Mi marido y yo somos perfeccionistas, de esos que tienen un láser métrico en casa porque la cinta de toda la vida no es suficientemente exacta, de los que han pensado y diseñado un mueble para que la distribución de los botes en el armario sea la más apropiada, de los que se pasaron dos horas discutiendo dónde guardarían el aspirador, en aras de la comodidad y la estética. Por eso supongo que siento que a nuestra familia le falta algo sin un hijo, que es, en definitiva, defectuosa. Y eso que nuestro perro se porta como un bebé, ahora que cada noche nos despierta tres o cuatro veces porque o bien tiene sed, o insomnio o calor o véte tu a saber. Fantaseo con darle el biberón.
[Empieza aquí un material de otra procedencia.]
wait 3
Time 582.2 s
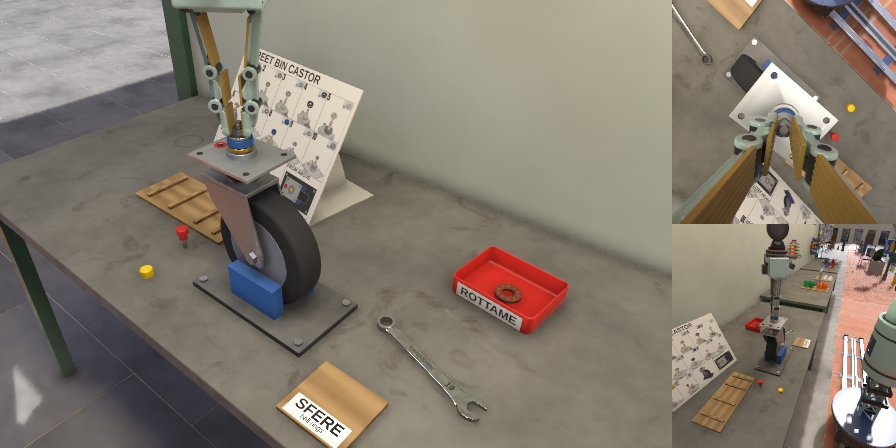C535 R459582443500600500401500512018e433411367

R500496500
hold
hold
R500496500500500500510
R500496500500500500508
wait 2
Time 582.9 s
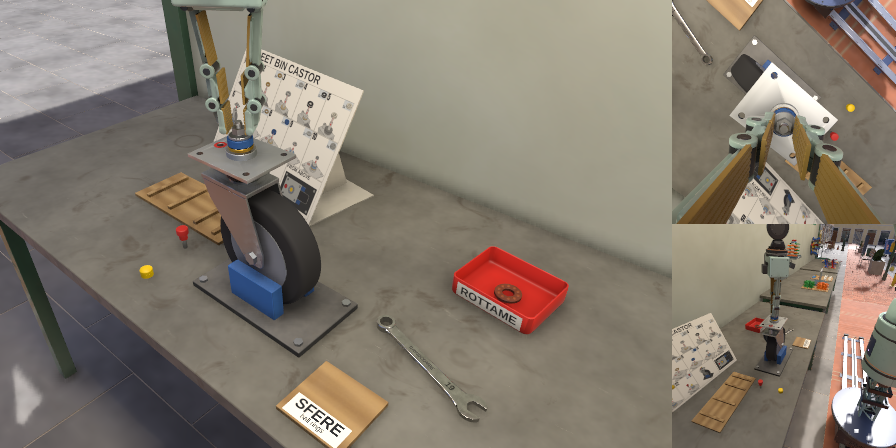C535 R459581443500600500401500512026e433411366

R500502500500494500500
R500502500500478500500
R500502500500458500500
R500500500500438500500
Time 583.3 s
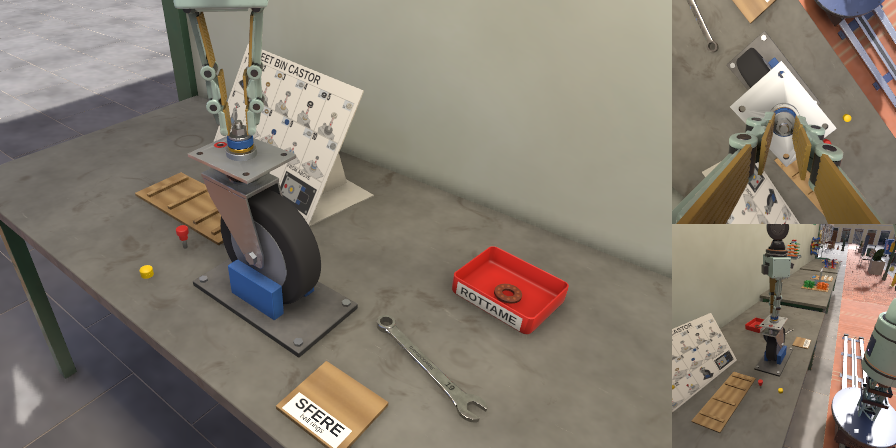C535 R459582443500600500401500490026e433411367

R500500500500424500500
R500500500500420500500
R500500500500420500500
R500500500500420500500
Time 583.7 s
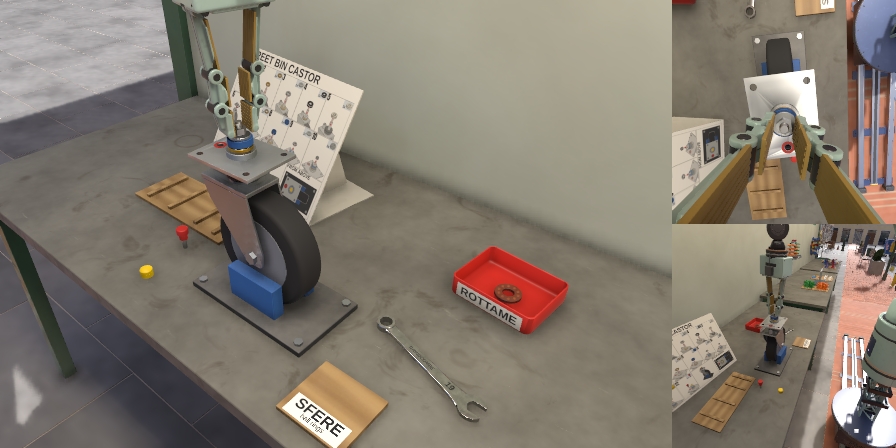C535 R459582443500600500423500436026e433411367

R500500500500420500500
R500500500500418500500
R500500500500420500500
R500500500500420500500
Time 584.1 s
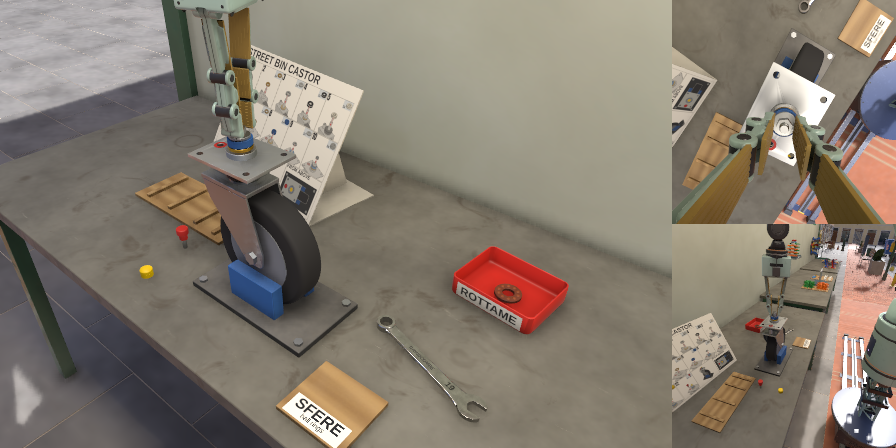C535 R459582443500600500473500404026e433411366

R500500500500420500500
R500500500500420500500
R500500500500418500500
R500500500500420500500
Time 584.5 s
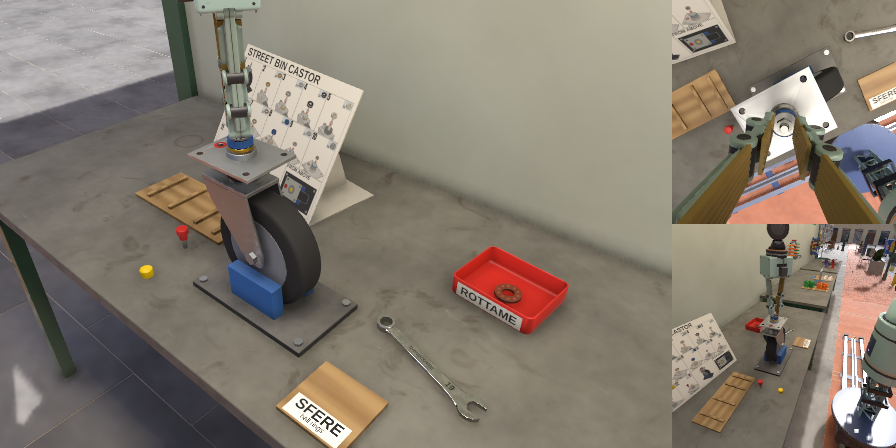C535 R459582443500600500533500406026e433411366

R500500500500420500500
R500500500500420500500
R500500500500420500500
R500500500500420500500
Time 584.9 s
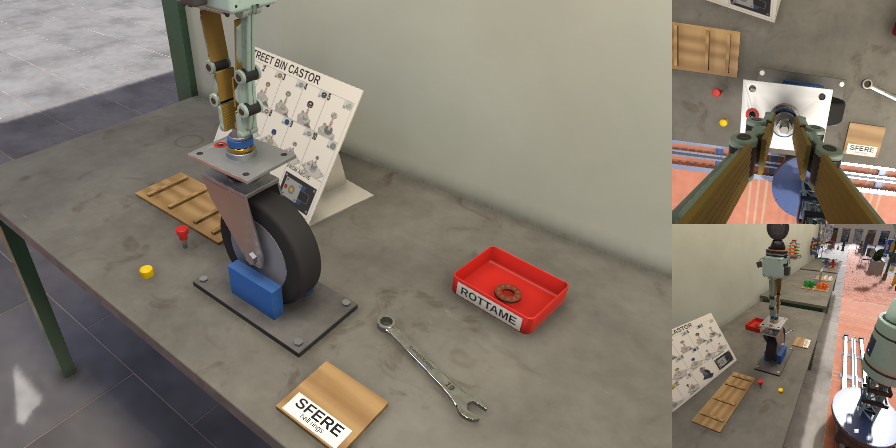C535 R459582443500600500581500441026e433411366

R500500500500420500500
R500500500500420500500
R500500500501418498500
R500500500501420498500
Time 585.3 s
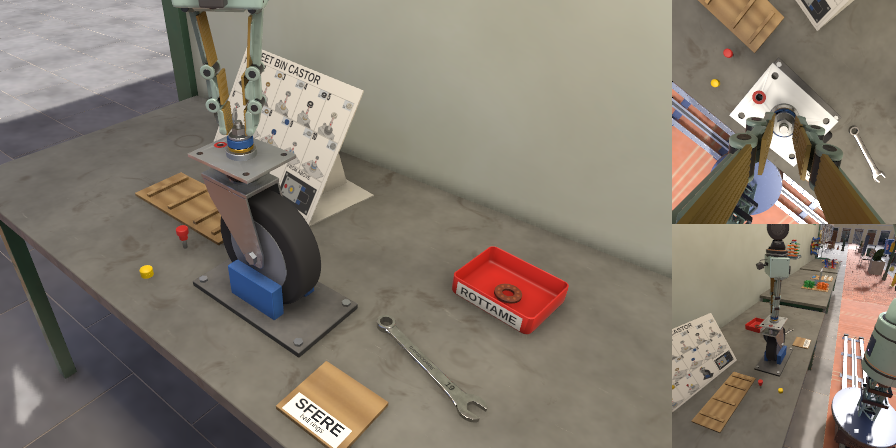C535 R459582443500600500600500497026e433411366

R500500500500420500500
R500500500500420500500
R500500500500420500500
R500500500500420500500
Las madres y los padres siempre dicen que su hijo es lo mejor que les ha pasado en la vida. Me tienta comparar todo lo que me ha pasado a mí para ver si todavía sigo perdiendo y ni mi estancia en un campo de refugiados, ni mi relación maravillosa con mi marido, ni mi excitante vida universitaria, ni esta sensación que tengo cuando escribo, ni nada de lo que he hecho o hago sea como tener un niño. A veces soy mala y me apeno de las madres enajenadas que ya no disfrutan de nada más que de tener a su hijo encima, las compadezco porque están como drogadas y la evolución las domina, pero me dura poco y aunque yo acabe siendo una zombi más supeditada al apego instintivo de las crías, quiero saber qué se siente. ¿De verdad preferiré ver gatear a mi hija que leer a Richard Dawkins? ¿De verdad no me arrepentiré de, si llega el caso, no haber acabado mi doctorado? A veces pienso que soy poco maternal, que en el fondo yo sólo quiero tener hijos porque, otra vez, querría decir que ya sí, mi familia es perfecta, sobretodo si el niño es tan guapo como su padre. Quizás yo no querría tener un niño si me diera cuenta de que lloran y no se callan, de que despiertan también un instinto, con perdón, asesino, y de que duran siempre y en todas mis horas muertas y mis viajes -también en los que de jubilada esté dando vueltas por el mundo en autocaravana con mi marido-, tenga que llamarlo(s) para que mi mundo esté en paz, para que pueda estar tranquila, como cuando no tenía hijos de los que preocuparme.
Si ha seguido leyendo hasta aquí, no me imagine llorando desconsolada, tocándome el vientre plano, cerrando las pestañas de los foros de mujeres que anhelan estar embarazadas. Estoy bien, no necesito que me consuele. No es una buena idea decirle a una mujer en esta situación que no pasa nada, que no se obsesione, que todo llega o incluso que conoce a alguien que le llevó huevos a Santa Clara. No se lamente por mi, prefiero que me diga, aunque sea mentira, que los niños son un agobio. Espero contradecirla un día y mientras tanto jugar a romper este tabú y el silencio de las mujeres que se desangran.